Heart Attacks And Strokes: A Sensible Approach To Prevention

Heart disease is so common that it’s the cause of one out of every four deaths in the United States – and that’s regardless of age. It is true, however, that the probability of complications by heart disease increase as we age.

We can and must do more to prevent heart attacks and strokes in seniors, and it starts with a preventative approach. It’s not an easy approach because neither our caregivers nor the seniors they look after are cardiologists. Even so, there are some best practices.

CACS Scan

Would you invest about $80 to find out if your heart’s arteries are getting blocked? That’s the average cost of a coronary artery calcium scan (CACS). Without this preventative scan, you may have no warning about blockage – and it’s a leading cause of fatalities.

The CACS scan is widely available, uses no dye, takes only about a minute, and is more accurate than a stress test.

Seniors Should Skip the Urgent Care Clinics

Older adults experiencing chest pain, pressure, or tightness and squeezing sensation should be taken directly to an emergency room, and not an urgent care clinic.

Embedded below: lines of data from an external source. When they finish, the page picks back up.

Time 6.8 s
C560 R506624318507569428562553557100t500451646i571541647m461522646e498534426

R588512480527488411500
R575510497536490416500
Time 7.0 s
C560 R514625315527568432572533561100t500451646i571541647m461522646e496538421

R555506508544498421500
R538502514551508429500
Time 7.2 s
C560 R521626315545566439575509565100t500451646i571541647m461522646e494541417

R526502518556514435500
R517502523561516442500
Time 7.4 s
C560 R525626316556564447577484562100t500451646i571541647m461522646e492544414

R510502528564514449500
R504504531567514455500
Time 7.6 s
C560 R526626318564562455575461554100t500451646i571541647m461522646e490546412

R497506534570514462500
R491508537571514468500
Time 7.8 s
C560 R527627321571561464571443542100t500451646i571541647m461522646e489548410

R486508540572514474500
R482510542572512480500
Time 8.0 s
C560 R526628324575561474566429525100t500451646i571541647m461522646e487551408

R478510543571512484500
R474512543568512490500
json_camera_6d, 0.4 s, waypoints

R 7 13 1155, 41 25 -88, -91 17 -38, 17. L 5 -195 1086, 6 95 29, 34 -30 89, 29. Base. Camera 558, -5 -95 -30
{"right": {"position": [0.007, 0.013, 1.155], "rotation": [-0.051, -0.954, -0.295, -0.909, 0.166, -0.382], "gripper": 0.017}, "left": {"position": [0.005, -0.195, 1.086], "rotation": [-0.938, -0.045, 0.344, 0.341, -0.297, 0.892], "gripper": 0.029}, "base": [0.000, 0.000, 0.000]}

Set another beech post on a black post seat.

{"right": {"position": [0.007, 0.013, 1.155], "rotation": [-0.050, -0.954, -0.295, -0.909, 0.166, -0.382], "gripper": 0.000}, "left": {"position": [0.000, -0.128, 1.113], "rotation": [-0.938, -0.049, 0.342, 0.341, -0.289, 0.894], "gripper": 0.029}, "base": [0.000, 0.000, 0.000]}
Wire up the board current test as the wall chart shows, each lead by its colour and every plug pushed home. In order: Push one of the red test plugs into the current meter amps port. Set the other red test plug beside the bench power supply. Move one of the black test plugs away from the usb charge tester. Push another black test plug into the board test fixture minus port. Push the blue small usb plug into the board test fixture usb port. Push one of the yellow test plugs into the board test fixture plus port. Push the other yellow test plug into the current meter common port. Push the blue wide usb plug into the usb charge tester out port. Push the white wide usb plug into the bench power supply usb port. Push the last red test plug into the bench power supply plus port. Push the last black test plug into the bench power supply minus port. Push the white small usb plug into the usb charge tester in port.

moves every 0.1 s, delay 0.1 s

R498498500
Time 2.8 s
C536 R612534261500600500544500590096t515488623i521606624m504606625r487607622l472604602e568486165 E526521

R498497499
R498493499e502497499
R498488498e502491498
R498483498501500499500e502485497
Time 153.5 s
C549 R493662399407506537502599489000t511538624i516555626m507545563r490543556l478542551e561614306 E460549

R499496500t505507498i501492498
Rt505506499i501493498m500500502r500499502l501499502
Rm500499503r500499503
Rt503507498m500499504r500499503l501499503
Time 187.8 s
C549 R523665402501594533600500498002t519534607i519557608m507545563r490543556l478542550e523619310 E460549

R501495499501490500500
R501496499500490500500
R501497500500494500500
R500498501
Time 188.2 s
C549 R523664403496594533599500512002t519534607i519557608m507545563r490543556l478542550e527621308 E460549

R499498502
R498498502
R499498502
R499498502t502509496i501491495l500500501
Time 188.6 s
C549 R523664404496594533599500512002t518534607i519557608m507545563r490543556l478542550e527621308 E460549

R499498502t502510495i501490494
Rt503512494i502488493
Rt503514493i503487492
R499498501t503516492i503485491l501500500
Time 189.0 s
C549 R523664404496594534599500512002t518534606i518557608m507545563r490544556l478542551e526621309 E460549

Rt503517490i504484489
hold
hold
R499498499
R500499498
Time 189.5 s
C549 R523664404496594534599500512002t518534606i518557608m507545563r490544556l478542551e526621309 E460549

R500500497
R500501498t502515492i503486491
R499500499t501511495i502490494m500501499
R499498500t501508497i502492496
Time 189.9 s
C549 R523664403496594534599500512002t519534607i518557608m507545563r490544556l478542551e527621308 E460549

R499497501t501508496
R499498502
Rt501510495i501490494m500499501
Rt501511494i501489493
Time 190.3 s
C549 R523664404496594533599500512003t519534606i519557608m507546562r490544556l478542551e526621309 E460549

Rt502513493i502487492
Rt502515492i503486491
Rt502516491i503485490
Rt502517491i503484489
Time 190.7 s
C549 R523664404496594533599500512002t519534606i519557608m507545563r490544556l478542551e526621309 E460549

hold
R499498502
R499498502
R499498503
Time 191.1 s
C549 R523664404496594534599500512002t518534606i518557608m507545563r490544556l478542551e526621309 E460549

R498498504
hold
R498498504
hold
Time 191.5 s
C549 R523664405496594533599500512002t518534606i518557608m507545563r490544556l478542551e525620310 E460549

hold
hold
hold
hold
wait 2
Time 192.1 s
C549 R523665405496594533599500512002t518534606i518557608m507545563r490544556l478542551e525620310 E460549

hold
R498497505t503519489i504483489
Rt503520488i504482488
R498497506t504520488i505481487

This does not mean the care available at urgent care clinics are lower in quality – but these organizations are less likely to do more than a basic evaluation.

Someone who goes to an emergency room will undergo a thorough evaluation that’ll include multiple cardiac enzyme and ECG tests, as well as a definitive test before discharge. These “before and after” tests ensure that additional medical care and follow-ups are done.

Ask About These Advanced Lab Tests

If they’re covered by medical insurance, these advanced tests can help answer many questions raised by a cardiac episode in seniors.

  1. Advanced Lipid Profile: This advanced test measures LDL particle number and size, which are more predictive of future heart and stroke events.
  2. Homocysteine: This substance found in our bodies is important for artery and brain health. If levels are elevated, it can be treated to return them to normal.
  3. Lipoprotein A: It’s rarely used, but hundreds of research studies indicate that if it’s high, the risk of heart attack and stroke dramatically increase.
  4. TMAO: A new marker of heart and kidney health that’s been shown to cause heart and kidney damage and is associated with worsened prognosis

There’s much to be said for taking an “as long as we’re here” approach to medical attention. The more you know about potential cardiac problems, that more you can help to find treatment and solutions.